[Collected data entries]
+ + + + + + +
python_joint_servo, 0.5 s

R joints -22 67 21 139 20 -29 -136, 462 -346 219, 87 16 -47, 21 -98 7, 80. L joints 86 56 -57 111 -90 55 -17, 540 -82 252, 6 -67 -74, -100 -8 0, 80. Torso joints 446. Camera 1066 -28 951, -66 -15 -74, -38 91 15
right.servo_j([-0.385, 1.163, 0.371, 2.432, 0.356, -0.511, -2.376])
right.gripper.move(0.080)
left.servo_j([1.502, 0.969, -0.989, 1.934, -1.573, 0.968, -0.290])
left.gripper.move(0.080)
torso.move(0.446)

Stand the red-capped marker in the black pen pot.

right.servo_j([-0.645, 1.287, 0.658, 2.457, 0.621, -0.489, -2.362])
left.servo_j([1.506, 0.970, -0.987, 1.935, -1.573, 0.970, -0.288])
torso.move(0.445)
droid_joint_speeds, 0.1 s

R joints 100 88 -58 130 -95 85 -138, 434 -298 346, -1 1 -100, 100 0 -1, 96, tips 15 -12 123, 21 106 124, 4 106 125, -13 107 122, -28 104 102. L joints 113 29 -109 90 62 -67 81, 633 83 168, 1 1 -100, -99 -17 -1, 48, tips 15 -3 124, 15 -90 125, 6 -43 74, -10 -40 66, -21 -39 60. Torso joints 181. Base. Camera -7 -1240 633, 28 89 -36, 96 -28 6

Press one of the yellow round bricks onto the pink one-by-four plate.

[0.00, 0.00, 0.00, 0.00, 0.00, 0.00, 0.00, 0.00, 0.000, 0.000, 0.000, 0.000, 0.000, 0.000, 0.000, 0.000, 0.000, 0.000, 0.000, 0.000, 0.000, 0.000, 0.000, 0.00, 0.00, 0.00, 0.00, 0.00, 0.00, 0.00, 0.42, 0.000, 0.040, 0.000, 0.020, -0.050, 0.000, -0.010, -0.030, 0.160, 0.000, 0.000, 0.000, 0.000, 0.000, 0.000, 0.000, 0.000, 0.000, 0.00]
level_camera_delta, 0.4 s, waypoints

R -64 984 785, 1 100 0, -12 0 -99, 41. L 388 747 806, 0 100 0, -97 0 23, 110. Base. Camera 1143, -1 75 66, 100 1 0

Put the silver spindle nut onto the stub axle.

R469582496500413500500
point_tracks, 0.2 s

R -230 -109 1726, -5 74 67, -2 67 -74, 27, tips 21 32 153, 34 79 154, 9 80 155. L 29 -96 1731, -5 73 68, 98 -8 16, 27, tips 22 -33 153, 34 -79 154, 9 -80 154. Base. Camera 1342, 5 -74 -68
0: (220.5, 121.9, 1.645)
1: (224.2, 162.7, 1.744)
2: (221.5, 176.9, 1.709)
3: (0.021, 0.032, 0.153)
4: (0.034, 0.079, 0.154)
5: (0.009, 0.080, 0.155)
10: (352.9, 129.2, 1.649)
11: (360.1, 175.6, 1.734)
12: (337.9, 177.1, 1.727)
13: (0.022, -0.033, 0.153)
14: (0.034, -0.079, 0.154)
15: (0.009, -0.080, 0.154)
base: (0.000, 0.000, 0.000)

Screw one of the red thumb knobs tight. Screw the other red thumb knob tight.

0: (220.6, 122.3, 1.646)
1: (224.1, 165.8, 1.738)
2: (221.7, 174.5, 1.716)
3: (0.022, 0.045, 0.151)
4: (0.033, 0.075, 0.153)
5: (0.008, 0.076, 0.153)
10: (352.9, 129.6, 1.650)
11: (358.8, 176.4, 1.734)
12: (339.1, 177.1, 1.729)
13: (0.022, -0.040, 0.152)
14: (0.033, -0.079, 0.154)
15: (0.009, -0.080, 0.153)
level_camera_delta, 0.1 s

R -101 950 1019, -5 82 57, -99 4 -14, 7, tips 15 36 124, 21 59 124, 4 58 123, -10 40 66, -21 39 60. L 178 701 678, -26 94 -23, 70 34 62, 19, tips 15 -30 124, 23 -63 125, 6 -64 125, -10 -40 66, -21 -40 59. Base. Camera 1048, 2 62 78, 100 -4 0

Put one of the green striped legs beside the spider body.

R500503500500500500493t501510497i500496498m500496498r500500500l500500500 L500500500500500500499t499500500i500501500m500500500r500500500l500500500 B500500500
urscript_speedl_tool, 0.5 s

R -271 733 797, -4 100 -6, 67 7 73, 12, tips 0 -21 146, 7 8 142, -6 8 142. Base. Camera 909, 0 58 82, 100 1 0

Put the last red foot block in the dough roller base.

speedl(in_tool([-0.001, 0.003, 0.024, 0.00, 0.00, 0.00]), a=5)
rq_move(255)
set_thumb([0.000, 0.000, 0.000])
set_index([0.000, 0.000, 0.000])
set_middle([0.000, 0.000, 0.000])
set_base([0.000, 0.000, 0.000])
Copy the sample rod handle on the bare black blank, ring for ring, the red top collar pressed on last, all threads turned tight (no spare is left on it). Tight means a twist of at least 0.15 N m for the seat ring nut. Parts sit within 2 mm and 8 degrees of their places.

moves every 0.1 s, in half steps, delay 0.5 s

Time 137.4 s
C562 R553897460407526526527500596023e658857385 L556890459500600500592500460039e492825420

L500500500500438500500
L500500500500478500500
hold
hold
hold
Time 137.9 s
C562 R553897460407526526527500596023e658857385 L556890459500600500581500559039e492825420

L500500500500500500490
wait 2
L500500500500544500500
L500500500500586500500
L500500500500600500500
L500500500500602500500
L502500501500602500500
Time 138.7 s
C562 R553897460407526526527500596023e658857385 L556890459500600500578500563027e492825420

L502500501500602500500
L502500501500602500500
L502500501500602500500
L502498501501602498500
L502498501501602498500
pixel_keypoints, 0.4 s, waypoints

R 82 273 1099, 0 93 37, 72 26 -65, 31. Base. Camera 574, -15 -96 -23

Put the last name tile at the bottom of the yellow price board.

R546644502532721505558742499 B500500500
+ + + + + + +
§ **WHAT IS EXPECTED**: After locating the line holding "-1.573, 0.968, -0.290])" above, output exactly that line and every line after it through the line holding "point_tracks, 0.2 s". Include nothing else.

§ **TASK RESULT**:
left.servo_j([1.502, 0.969, -0.989, 1.934, -1.573, 0.968, -0.290])
left.gripper.move(0.080)
torso.move(0.446)

Stand the red-capped marker in the black pen pot.

right.servo_j([-0.645, 1.287, 0.658, 2.457, 0.621, -0.489, -2.362])
left.servo_j([1.506, 0.970, -0.987, 1.935, -1.573, 0.970, -0.288])
torso.move(0.445)
droid_joint_speeds, 0.1 s

R joints 100 88 -58 130 -95 85 -138, 434 -298 346, -1 1 -100, 100 0 -1, 96, tips 15 -12 123, 21 106 124, 4 106 125, -13 107 122, -28 104 102. L joints 113 29 -109 90 62 -67 81, 633 83 168, 1 1 -100, -99 -17 -1, 48, tips 15 -3 124, 15 -90 125, 6 -43 74, -10 -40 66, -21 -39 60. Torso joints 181. Base. Camera -7 -1240 633, 28 89 -36, 96 -28 6

Press one of the yellow round bricks onto the pink one-by-four plate.

[0.00, 0.00, 0.00, 0.00, 0.00, 0.00, 0.00, 0.00, 0.000, 0.000, 0.000, 0.000, 0.000, 0.000, 0.000, 0.000, 0.000, 0.000, 0.000, 0.000, 0.000, 0.000, 0.000, 0.00, 0.00, 0.00, 0.00, 0.00, 0.00, 0.00, 0.42, 0.000, 0.040, 0.000, 0.020, -0.050, 0.000, -0.010, -0.030, 0.160, 0.000, 0.000, 0.000, 0.000, 0.000, 0.000, 0.000, 0.000, 0.000, 0.00]
level_camera_delta, 0.4 s, waypoints

R -64 984 785, 1 100 0, -12 0 -99, 41. L 388 747 806, 0 100 0, -97 0 23, 110. Base. Camera 1143, -1 75 66, 100 1 0

Put the silver spindle nut onto the stub axle.

R469582496500413500500
point_tracks, 0.2 s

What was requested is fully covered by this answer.